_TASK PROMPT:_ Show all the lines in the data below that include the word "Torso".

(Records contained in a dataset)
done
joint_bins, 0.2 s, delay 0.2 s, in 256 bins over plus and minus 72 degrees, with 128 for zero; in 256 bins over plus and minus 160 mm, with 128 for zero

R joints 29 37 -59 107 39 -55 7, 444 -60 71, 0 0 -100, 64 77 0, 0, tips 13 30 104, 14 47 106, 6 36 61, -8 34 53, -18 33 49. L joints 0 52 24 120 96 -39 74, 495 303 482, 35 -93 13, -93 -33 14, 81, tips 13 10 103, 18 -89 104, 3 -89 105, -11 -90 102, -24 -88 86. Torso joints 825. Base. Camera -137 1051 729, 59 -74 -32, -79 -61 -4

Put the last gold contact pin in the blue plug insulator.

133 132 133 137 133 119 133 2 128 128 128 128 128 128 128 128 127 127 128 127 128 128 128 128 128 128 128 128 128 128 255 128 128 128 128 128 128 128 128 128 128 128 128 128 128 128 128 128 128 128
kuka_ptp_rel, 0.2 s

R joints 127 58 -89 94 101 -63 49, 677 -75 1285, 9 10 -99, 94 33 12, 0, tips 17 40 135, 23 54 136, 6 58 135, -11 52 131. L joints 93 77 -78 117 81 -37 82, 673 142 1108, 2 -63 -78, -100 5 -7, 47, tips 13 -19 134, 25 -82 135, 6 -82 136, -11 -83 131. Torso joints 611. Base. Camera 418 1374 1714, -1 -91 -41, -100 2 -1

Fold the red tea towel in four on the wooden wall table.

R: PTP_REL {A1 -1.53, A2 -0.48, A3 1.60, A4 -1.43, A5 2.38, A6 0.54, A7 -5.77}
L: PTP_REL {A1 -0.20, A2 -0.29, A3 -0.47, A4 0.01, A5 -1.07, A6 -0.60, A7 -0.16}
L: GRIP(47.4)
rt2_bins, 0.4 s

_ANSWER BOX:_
R joints 29 37 -59 107 39 -55 7, 444 -60 71, 0 0 -100, 64 77 0, 0, tips 13 30 104, 14 47 106, 6 36 61, -8 34 53, -18 33 49. L joints 0 52 24 120 96 -39 74, 495 303 482, 35 -93 13, -93 -33 14, 81, tips 13 10 103, 18 -89 104, 3 -89 105, -11 -90 102, -24 -88 86. Torso joints 825. Base. Camera -137 1051 729, 59 -74 -32, -79 -61 -4
R joints 127 58 -89 94 101 -63 49, 677 -75 1285, 9 10 -99, 94 33 12, 0, tips 17 40 135, 23 54 136, 6 58 135, -11 52 131. L joints 93 77 -78 117 81 -37 82, 673 142 1108, 2 -63 -78, -100 5 -7, 47, tips 13 -19 134, 25 -82 135, 6 -82 136, -11 -83 131. Torso joints 611. Base. Camera 418 1374 1714, -1 -91 -41, -100 2 -1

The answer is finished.